Static analysis, dynamic analysis, and stochastic analysis
For a long time programmers have had two types of program verification tools, static analysis (like a compiler's checks) and dynamic analysis (running a test suite). I find myself using LLMs to analyze newly written code more and more. Even when they spit out a lot of false positives, I still find them to be a massive help. My workflow is something like this:
- Commit my changes
- Ask Claude Opus "Find problems with my latest commit"
- Look though its list and skip over false positives.
- Fix the true positives.
git add -A && git commit --amend --no-edit- Clear Claude's context
- Back to step 2.
I repeat this loop until all of the issues Claude raises are dismissable. I know there are a lot of startups building a SaaS for things like this (CodeRabbit is one I've seen before, I didn't like it too much) but I feel just doing the above procedure is plenty good enough and catches a lot of issues that could take more time to uncover if raised by manual testing.
It's also been productive to ask for any problems in an entire repo. It will of course never be able to perform a completely thorough review of even a modestly sized application, but highlighting any problem at all is still useful.
Someone recently mentioned to me that they use vision-capable LLMs to perform "aesthetic tests" in their CI. The model takes screenshots of each page before and after a code change and throws an error if it thinks something is wrong.
Haha... it really is useful. Tip: have the model write to a file with notes about skipped/dismissed items so it doesn't re-surface them on the next run.
I want it to be completely fresh on each run. I would rather re-read the same complaint 3 times than have different runs poison each others' context.
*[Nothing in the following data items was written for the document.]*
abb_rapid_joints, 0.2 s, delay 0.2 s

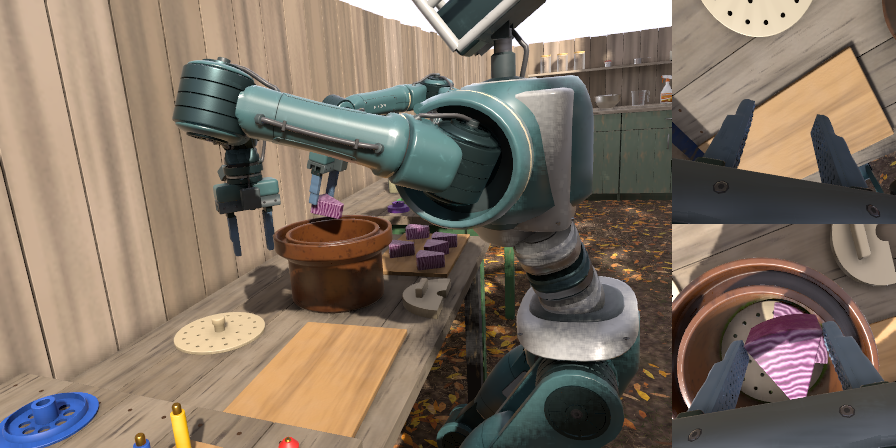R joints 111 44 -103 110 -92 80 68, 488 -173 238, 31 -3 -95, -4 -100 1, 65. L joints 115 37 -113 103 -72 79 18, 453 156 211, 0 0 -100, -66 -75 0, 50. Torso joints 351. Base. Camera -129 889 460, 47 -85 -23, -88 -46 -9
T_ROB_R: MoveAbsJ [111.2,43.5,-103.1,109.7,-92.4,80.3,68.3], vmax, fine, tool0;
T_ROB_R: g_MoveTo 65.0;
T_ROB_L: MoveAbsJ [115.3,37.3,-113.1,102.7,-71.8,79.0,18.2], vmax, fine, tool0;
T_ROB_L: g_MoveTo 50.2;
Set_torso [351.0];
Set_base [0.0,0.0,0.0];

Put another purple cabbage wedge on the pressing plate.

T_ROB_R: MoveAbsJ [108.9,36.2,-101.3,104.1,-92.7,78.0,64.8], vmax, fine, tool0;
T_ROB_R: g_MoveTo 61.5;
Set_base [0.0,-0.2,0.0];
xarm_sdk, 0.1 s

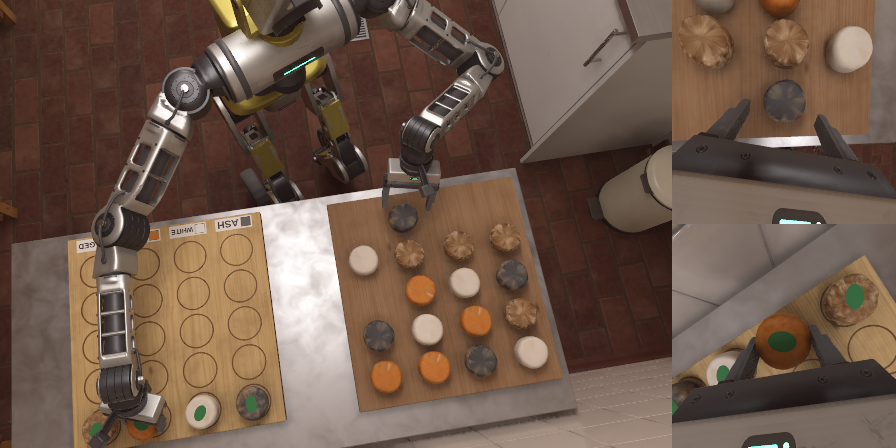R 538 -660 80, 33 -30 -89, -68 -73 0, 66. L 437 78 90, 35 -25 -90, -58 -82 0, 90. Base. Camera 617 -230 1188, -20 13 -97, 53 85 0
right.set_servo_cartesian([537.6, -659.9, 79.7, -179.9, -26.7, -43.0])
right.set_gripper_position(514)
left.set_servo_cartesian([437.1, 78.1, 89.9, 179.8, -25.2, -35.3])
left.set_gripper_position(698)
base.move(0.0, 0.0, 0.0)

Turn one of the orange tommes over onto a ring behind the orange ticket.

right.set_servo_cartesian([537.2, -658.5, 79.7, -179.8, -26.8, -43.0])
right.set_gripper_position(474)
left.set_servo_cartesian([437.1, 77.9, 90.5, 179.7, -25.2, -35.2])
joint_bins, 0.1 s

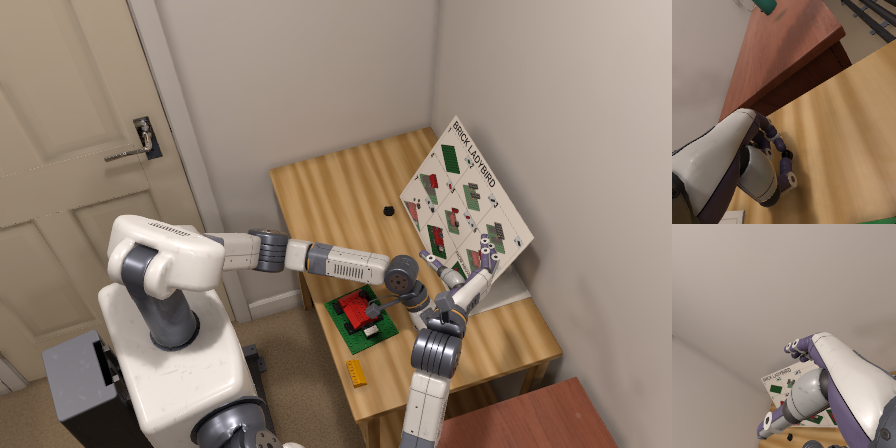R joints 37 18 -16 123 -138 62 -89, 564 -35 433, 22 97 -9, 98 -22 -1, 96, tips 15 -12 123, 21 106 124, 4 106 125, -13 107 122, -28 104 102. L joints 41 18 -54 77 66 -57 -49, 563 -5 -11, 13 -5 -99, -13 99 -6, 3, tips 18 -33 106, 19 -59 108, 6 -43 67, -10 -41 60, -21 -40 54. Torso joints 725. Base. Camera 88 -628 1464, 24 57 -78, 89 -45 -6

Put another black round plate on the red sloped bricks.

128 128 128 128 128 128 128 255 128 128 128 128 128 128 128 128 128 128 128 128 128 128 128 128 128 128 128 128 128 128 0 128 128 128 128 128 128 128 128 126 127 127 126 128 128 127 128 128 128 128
I have some common patterns for instructing Claude to output results to a file. I both agree with you that it gets a little hinky without the clear context step, and I would push back a tiny bit.
There are many useful ways of retaining the context you want while.effectively ensuring the LLM dismisses what you want, without draining all the context.
Your process of clearing context is useful and good for the loop you have.
My two cents would be to consider adding another loop/pattern.
Work with Claude, or start with your own effort, to describe and summarize your codebase into a ./repo/.claude/CLAUDE.md file. When you start up Claude in ./repo, Claude will automatically include that summary file in its context. You can then potentially save a few steps each time you clear the context and ask claude to loop for problems in your commit.
If you end up liking that new loop, ask claude to output a simple new skill, referenced as /verify-commit or similar. Let it basically output the skill and show you how to use it. Ask it what might be good semantic options to provide for the skill at the jump, versus prompting you within the run.
Both of these are similar base concepts we use hundreds of times a day across a tiny team of engineers. Really good stuff.